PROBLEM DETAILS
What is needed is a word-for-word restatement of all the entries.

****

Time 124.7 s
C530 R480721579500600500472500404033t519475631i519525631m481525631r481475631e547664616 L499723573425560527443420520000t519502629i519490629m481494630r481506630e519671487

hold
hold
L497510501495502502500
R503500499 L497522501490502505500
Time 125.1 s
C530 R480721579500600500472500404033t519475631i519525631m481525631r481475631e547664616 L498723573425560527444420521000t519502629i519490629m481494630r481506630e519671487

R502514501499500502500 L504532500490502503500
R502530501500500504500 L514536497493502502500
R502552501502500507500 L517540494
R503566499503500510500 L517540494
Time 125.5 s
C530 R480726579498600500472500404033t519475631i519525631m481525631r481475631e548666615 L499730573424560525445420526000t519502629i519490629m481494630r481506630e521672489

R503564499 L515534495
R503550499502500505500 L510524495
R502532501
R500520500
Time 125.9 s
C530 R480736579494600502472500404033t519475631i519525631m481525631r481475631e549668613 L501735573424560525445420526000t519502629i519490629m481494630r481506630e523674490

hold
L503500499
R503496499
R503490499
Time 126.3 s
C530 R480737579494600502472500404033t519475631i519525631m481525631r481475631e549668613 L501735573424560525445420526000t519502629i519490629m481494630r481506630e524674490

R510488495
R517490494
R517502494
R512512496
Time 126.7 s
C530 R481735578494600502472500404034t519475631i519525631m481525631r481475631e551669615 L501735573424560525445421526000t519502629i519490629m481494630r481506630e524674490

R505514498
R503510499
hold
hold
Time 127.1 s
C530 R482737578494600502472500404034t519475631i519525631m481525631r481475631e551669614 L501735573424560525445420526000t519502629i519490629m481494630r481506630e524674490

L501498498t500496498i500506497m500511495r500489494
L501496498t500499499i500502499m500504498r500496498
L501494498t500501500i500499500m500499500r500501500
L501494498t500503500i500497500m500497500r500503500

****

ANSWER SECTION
Time 124.7 s
C530 R480721579500600500472500404033t519475631i519525631m481525631r481475631e547664616 L499723573425560527443420520000t519502629i519490629m481494630r481506630e519671487

hold
hold
L497510501495502502500
R503500499 L497522501490502505500
Time 125.1 s
C530 R480721579500600500472500404033t519475631i519525631m481525631r481475631e547664616 L498723573425560527444420521000t519502629i519490629m481494630r481506630e519671487

R502514501499500502500 L504532500490502503500
R502530501500500504500 L514536497493502502500
R502552501502500507500 L517540494
R503566499503500510500 L517540494
Time 125.5 s
C530 R480726579498600500472500404033t519475631i519525631m481525631r481475631e548666615 L499730573424560525445420526000t519502629i519490629m481494630r481506630e521672489

R503564499 L515534495
R503550499502500505500 L510524495
R502532501
R500520500
Time 125.9 s
C530 R480736579494600502472500404033t519475631i519525631m481525631r481475631e549668613 L501735573424560525445420526000t519502629i519490629m481494630r481506630e523674490

hold
L503500499
R503496499
R503490499
Time 126.3 s
C530 R480737579494600502472500404033t519475631i519525631m481525631r481475631e549668613 L501735573424560525445420526000t519502629i519490629m481494630r481506630e524674490

R510488495
R517490494
R517502494
R512512496
Time 126.7 s
C530 R481735578494600502472500404034t519475631i519525631m481525631r481475631e551669615 L501735573424560525445421526000t519502629i519490629m481494630r481506630e524674490

R505514498
R503510499
hold
hold
Time 127.1 s
C530 R482737578494600502472500404034t519475631i519525631m481525631r481475631e551669614 L501735573424560525445420526000t519502629i519490629m481494630r481506630e524674490

L501498498t500496498i500506497m500511495r500489494
L501496498t500499499i500502499m500504498r500496498
L501494498t500501500i500499500m500499500r500501500
L501494498t500503500i500497500m500497500r500503500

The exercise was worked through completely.